BY LAUREN VESPOLI | Palo Alto, San Francisco…Union Square? At the rate tech companies have been gobbling up 14th St. real estate, Lower Manhattan is on track to become the next Silicon Valley.
According to Scott Hobbs, deputy director of the Union Square Partnership business improvement district, the area’s tech real estate boom took off around 2011. First, Apple iAD, Apple’s advertising business, signed a lease at 100-104 Fifth Ave., at 15th St. Yelp signing its first 10,000-square-foot lease in the same building later that year. Then came Knewton, an education technology company, leasing another 10,000 square feet in the building.
Fast-forward three years later, and the Yelp office has grown seven times over, to 70,000 square feet. Union Square, conceived in the 19th century as a physical link between Broadway and the Bowery, has become Manhattan’s Digital District, and the tech industry’s appetite for real estate in the district is practically insatiable.

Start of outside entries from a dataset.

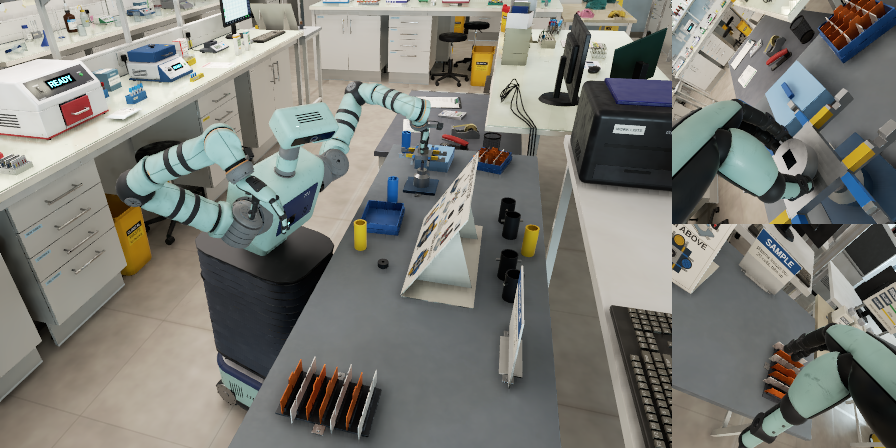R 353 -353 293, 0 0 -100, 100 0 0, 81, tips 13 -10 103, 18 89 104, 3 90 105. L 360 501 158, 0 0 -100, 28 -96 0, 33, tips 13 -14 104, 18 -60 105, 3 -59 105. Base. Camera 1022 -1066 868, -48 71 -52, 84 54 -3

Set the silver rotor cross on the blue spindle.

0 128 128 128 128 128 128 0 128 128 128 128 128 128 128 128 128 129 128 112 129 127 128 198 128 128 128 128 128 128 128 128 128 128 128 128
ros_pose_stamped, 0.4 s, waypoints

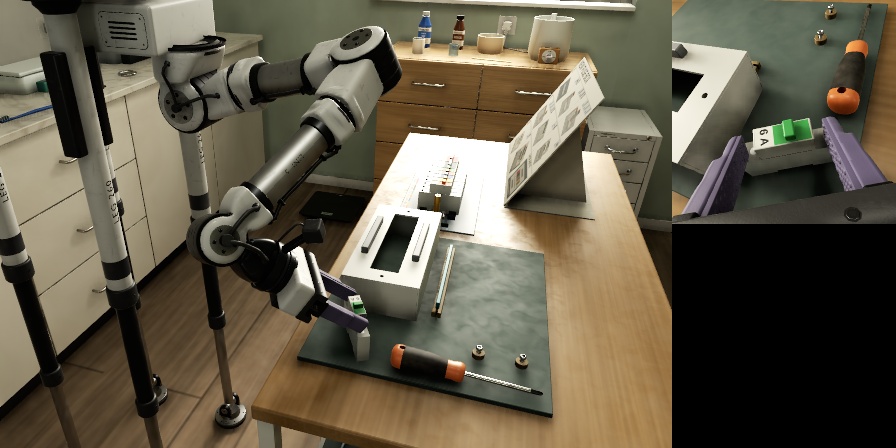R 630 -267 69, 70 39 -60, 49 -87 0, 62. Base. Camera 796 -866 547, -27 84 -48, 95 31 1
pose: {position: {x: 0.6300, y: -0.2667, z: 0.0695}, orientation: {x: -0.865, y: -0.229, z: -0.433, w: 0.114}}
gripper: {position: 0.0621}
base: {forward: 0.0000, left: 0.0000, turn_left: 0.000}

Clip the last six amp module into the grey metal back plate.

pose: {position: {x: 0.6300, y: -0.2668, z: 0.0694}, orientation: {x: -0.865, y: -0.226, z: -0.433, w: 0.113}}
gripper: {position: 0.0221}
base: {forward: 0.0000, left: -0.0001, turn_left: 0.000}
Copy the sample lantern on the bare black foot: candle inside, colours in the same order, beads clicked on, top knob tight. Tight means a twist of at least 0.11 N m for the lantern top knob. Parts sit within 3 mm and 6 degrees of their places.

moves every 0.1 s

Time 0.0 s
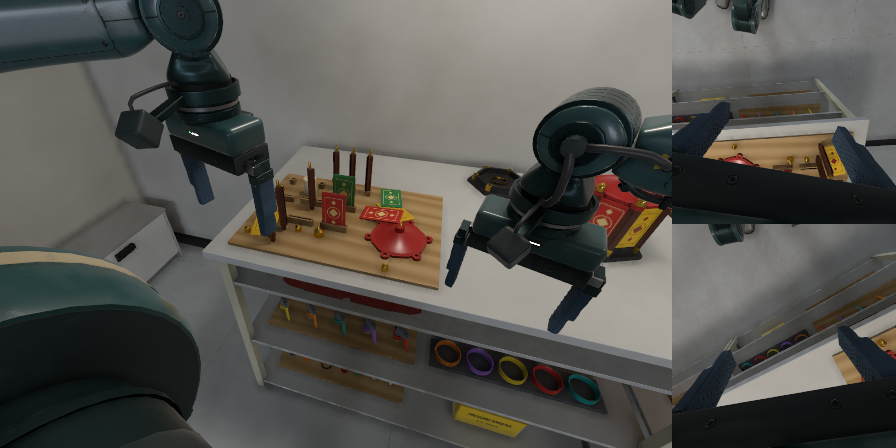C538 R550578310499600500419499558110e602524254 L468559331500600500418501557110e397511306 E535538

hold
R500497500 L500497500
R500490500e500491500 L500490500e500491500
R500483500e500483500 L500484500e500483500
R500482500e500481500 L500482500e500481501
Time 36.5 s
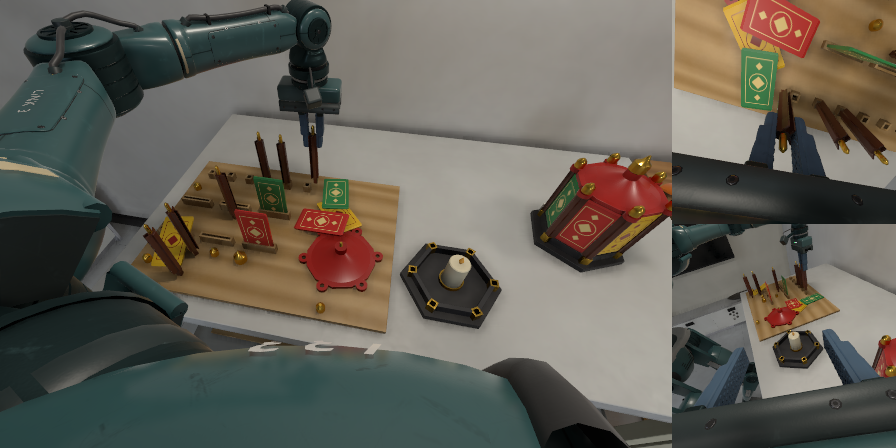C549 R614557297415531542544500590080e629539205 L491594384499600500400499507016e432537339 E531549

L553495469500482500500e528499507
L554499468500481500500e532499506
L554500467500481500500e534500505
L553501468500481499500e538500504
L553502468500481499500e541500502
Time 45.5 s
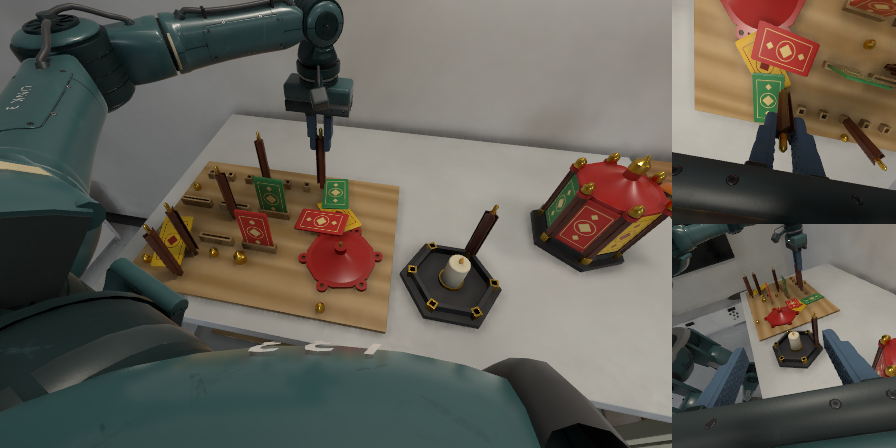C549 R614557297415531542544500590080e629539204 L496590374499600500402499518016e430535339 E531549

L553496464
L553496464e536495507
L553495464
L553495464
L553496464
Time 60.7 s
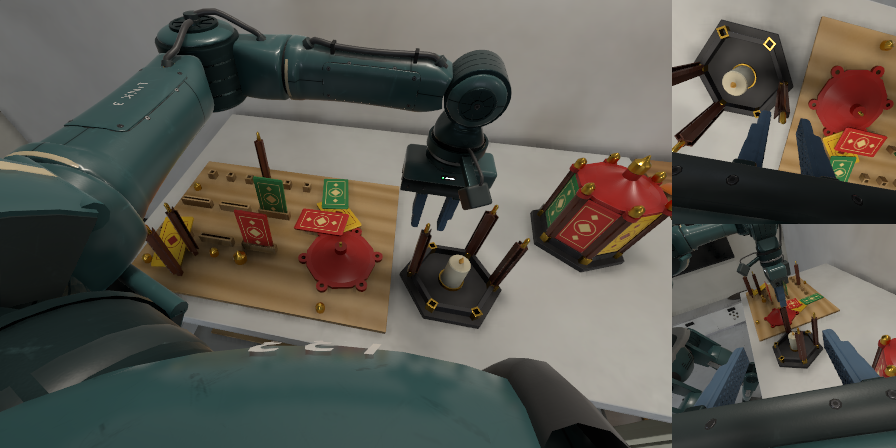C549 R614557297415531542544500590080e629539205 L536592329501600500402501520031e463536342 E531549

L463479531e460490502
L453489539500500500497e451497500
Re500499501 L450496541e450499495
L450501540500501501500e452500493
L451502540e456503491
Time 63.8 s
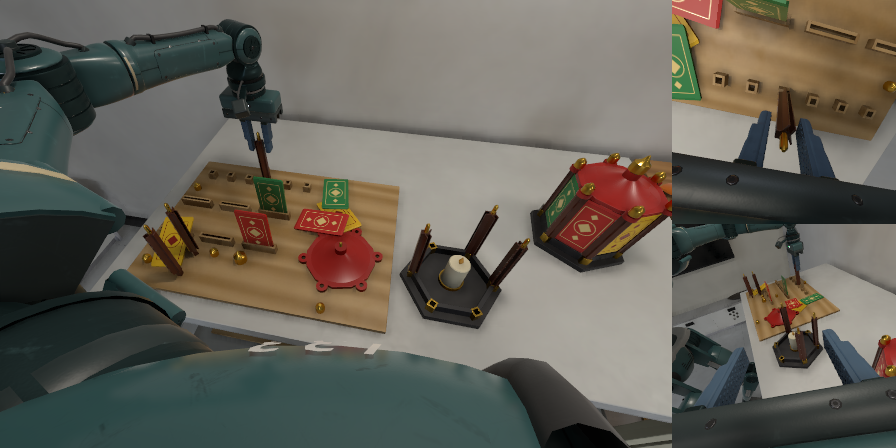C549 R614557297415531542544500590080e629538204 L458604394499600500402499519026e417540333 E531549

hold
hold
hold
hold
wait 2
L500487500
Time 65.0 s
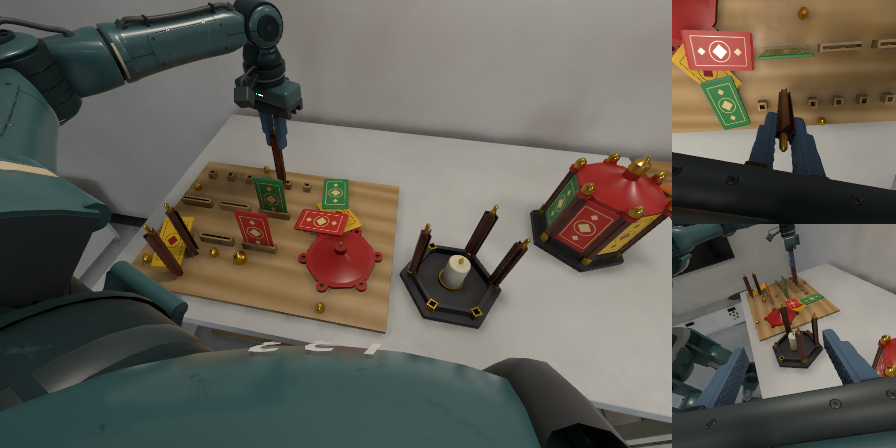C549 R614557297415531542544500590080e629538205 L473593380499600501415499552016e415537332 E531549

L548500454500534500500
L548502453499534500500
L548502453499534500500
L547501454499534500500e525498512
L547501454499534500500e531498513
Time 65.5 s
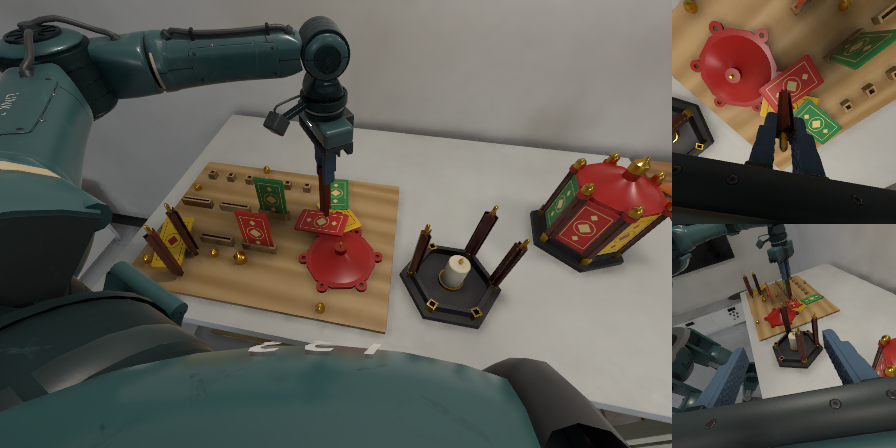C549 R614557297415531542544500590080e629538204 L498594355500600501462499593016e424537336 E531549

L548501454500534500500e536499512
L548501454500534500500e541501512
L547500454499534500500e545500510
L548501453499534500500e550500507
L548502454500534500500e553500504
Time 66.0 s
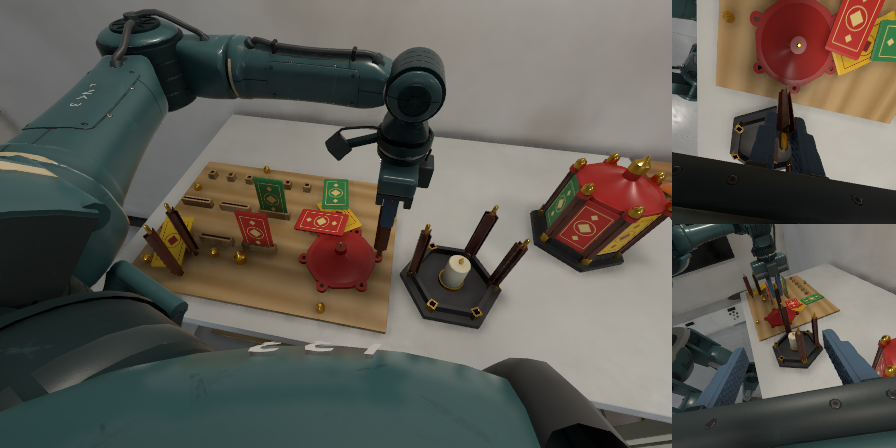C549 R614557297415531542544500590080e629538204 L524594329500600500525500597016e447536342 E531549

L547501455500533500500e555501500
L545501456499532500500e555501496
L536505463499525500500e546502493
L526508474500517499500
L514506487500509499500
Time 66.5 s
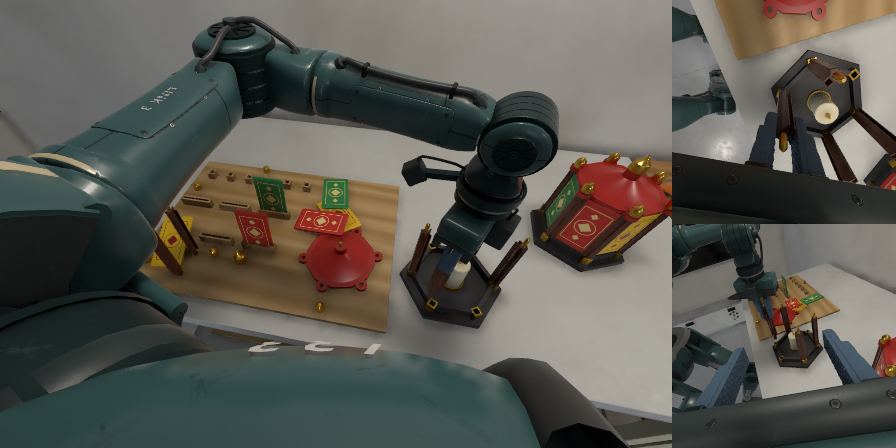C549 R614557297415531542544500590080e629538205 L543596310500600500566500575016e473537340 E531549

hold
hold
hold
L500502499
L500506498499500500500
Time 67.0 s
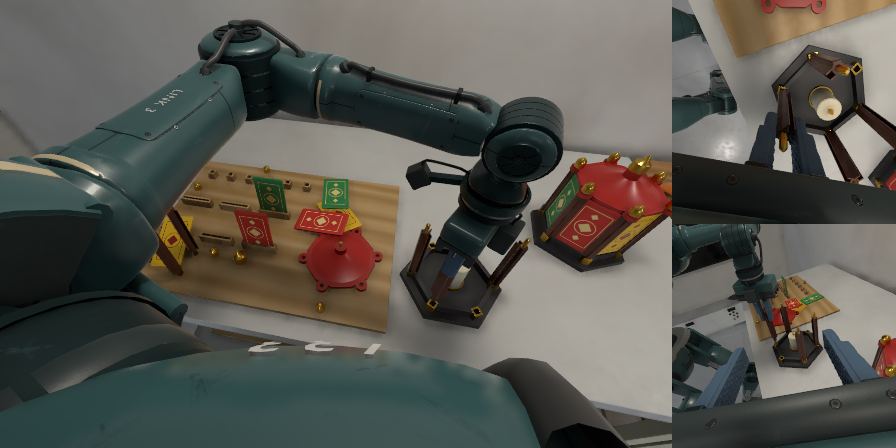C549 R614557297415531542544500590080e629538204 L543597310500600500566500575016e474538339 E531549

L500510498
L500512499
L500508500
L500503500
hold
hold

In December, MasterCard signed a 10-year lease for a 58,000-square-foot space at 114 Fifth Ave., at 15th St., to house a tech lab focused on research and development, as well as software design. Days later, digital media company Mashable signed a 10-year deal for 38,580 square feet of space for its new headquarters in that same building. Urban Compass, a tech-focused real estate brokerage startup, recently expanded into a second office, a 9,000-square-foot space at 19 Union Square West.
“Tech companies are excited by the creative energy in the 14th St. area,” said Hobbs. Companies are drawn to the fact that the Union Square area is a mixed-use neighborhood with an intersection of residential, commercial and retail spaces.
“Many of these companies — they’re not working nine-to-five,” he noted. “They need nightlife and activities for their employees to take part in when they’re getting out of work late at night or in the morning.”
According to Hobbs, leasing this year has been “incredible,” in Midtown South, the real estate term for the area including Union Square. The district’s commercial vacancy rate has hit a recent low of 7.7 percent.
Part of what contributes to the area’s vibrancy is Union Square’s role as a transit hub for commuters and pedestrians. According to the Metropolitan Transportation Authority, the Union Square subway station is the fourth busiest subway stop on weekdays and the second busiest on weekends. In 2013, 34.6 million riders passed through the 14th St. Union Square station.
The area also has a remarkable pedestrian headcount. In 2012, the last year for which such data is available, an estimated 350,000 pedestrians passed through the square on a summer Greenmarket Friday.
Despite the district’s existing advantages, such as commuter convenience, the BID continues to focus on making the area an appealing environment for tech offices.
“If you don’t want to sit in your office and work, you can bring your laptop down to the park and work on our complimentary WiFi,” Hobbs said. “I don’t know that there are many districts where you have the ability to have so many spaces to come and work.”